Le premier fait l’objet de toutes les attentions désormais, « le cauchemar de la pénurie n’est pas derrière nous », met en garde Bavi qui reconnaît qu’elle a été évitée de justesse « grâce au Comité de suivi de la ressource en eau mené notamment par le préfet ». En réalité, les décisions sont allées bien au-delà, en décidant de revoir les investissements indispensables, comme nous le précise Ibrahim Aboubacar : « En décembre, nous avons signé avec la préfecture un Plan Pluriannuel d’Investissement révisé. Pendant trois mois, nous avons repris projet par projet en fonction de leur utilité. La mobilisation des crédits sera mieux suivie par la préfecture notamment, qui financera à 100%, à la condition que les travaux soient effectivement réalisés. » Le plan définitif de redressement financier sera acté début décembre.

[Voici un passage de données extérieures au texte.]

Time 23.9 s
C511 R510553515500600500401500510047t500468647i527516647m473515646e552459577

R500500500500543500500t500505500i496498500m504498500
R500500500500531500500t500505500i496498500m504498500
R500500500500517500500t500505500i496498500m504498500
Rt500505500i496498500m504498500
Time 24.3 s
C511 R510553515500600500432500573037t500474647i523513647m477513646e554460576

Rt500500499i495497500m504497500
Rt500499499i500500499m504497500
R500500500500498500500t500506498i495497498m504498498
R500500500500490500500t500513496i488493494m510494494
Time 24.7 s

Une 2ème usine de dessalement
Les travaux lancés pour accroitre la production d’eau potable sont notamment, la rehausse en cours de la retenue collinaire de Combani, le détournement de la rivière Mapoera vers la retenue de Dzoumogné, qui reçoit aussi les eaux brut de la rivière de Bouyouni, le lancement de la 6ème campagne de 6 forages supplémentaires, l’interconnexion entre la retenue de Dzoumogné et l’unité de production de l’Ourovéni.

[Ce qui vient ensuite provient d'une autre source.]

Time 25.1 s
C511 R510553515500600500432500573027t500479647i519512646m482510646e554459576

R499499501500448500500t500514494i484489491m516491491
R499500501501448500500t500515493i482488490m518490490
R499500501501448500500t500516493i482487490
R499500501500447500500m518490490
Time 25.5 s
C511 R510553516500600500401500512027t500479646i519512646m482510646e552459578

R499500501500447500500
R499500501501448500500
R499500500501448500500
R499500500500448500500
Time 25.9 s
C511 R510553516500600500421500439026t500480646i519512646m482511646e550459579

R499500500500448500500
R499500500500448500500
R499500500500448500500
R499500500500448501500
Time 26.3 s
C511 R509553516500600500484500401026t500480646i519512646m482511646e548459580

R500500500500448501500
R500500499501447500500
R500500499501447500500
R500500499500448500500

En matière d’assainissement, celui de la commune de Bandrélé serait bouclé, et les réseaux du Centre, Sada, Chiconi, Ouangani, et de Mamoudzou sud, seraient en cours d’achèvement, rapporte toujours Bavi.
Et on reparle de celle qui est perçue dans les discours comme un objectif inatteignable, la 3ème retenue collinaire. Le foncier reste bloquant, et la Déclaration d’Utilité Publique visant à exproprier, date d’il y a trois ans. « Elle est réactivée, nous rapporte Ibrahim Aboubacar, le dossier est repris avec un nouveau partenaire, l’Etablissement Public foncier. » L’investissement se monte à 30 millions d’euros.

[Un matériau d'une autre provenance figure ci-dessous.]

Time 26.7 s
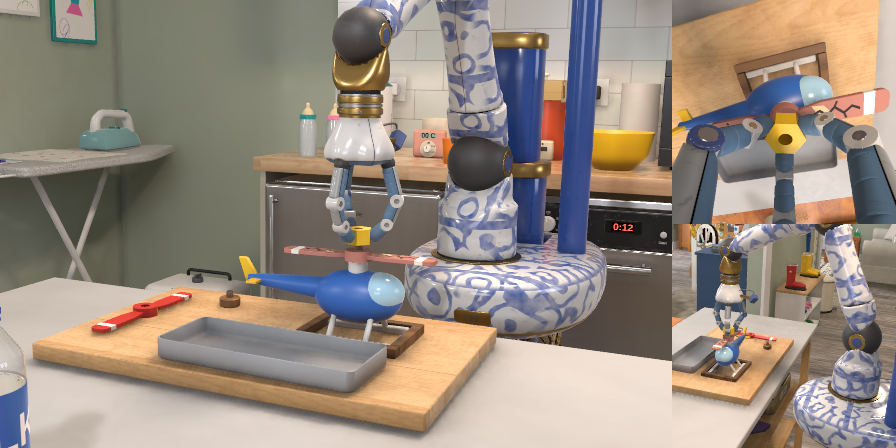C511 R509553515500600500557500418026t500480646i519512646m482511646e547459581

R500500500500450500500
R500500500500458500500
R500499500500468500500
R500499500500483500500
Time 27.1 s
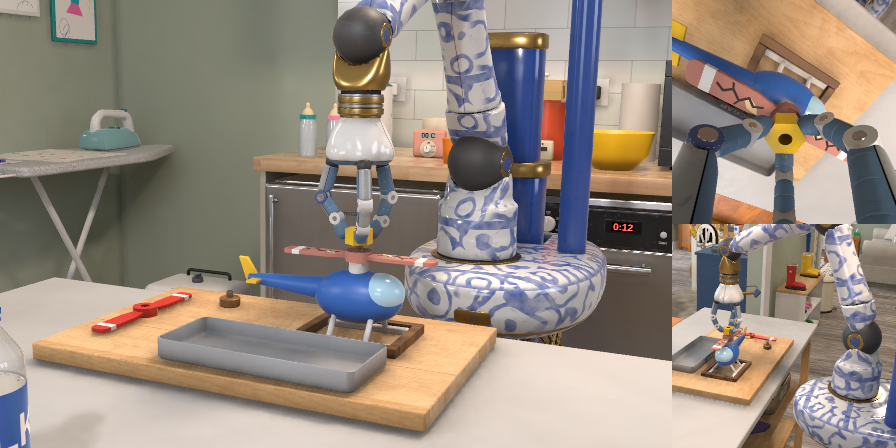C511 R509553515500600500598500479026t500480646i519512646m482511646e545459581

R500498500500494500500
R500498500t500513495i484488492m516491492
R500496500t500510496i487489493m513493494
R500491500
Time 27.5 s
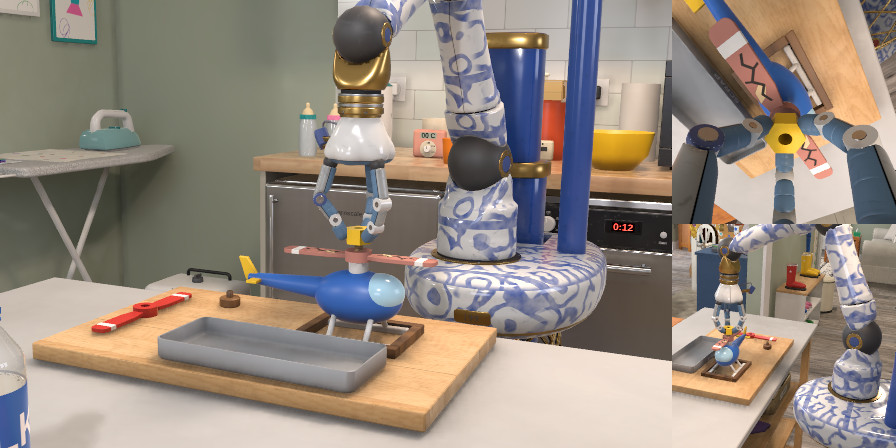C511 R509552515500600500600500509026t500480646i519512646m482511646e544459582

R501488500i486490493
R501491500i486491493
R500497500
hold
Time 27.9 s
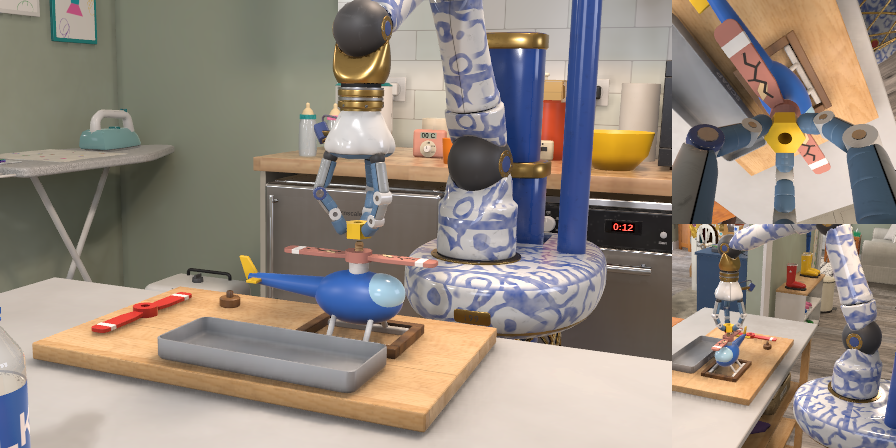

L’extension de l’usine de dessalement de Petite Terre est toujours à l’arrêt, en raison d’erreurs de conception. Vinci s’est engagé en comité de suivi, à la livrer en juin 2020. Et une deuxième usine est à l’étude, « le site est identifié », avec deux schémas possible, un fonctionnement à l’énergie électrique, or, ces usines sont énergivores, pour donc se tourner éventuellement vers le solaire.
Beaucoup de choses ont été remises sur les rails donc, ou plutôt sur le bon cap, pour reprendre la métaphore de Bavi : « Nous traversons une tempête mais en équipage responsable nous remettons le navire, certes avec des avaries, mais il n’y a pas eu de noyade. » Il n’y a pas eu noyade du syndicat, mais il l’a frôlé, et plusieurs membres d’équipage ont quitté le navire en route. « Je laisse la place à de nouveaux marins, pour de prochaines expéditions », concluait-il.